Hood said he wanted to deepen his protest of the execution in part because it falls on the holiest week of the Christian calendar.

"I'm going to walk past the barrier that keeps the protestors from the entrance," Hood said. "I'll kneel, and if nothing happens, I'll just keep walking toward the entrance until they arrest me."

Hood said it's possible that the guards watching over the prison unit that houses the death chamber might point a rifle at him as he calmly passes the barrier. A photographer accompanying Hood will likely catch the gesture.

"If that happens, I want to capture that image," Hood said. "I want to show how far the state will go to execute someone."

Hood is on the board of the Texas Coalition to Abolish the Death Penalty, an issue he's been devoted to for the last 4 years. The pastor has walked hundreds of miles to protest Texas capital punishment, and he regularly visits death row inmates to minister to them.

Adam Ward was convicted and sentenced to death after he shot and killed Commerce code enforcement officer Michael Walker in 2005. Ward???s defense has appealed his sentence, arguing that the inmate suffers from severe mental illness.

Hood said that he sees part of himself in Ward. The pastor, now in his 30s, has bipolar disorder and has taken medication for the mental illness since he was 24 years old.

Hood said he sees the execution of Texas prisoners as "a re-enactment of Holy Week."

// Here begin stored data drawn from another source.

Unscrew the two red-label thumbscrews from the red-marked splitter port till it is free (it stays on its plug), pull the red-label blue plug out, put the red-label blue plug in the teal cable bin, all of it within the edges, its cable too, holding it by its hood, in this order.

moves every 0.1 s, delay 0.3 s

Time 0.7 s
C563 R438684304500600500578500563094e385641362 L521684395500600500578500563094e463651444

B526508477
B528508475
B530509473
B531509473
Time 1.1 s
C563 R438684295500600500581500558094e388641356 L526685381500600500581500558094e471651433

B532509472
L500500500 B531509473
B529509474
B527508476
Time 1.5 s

Death row inmates are permitted a final meeting with friends and family in their unit in Livingston. They can share snacks from a vending machine, Hood said, and have "a sacramental moment around the last meal."

The pastor imagines the trip to the death chamber as a shadow version of the Passion playing out.

"They're taken to Huntsville," he said. "They're paraded through the streets. They are brought to the death chamber in Huntsville. They are walked through halls up to the space. They have to climb up onto the gurney, their arms are extended and they are executed. Their skin is pierced with metal. They are taunted, in some ways, before the execution. There are witnesses - sometimes their family is there. The last thing you hear in that chamber is the pronouncement of death."

While he doesn't expect his protest to halt the execution, Hood said he has felt called to "go deeper" in his protest, which he considers a spiritual discipline. He found examples for his plans in both the story of a Buddhist monk in Dallas and in the Bible.

The monk told Hood the story of walking and talking with his mentor in downtown Dallas. The 2 men turned a corner and saw a group of men beating a man. The monk told his mentor he would call 911. The mentor intervened, Hood said.

"He looked at the situation ... and said 'wouldn't it be more fun to beat up a couple of Buddhist monks than this guy?'" Hood said. "That story has always demonstrated to me that the call of faith, the call of divine living, spiritual enlightenment - whatever you want to call it - is about placing our body between the oppressed and the oppressor. And I count it as a sacrament every time I feel called to do that."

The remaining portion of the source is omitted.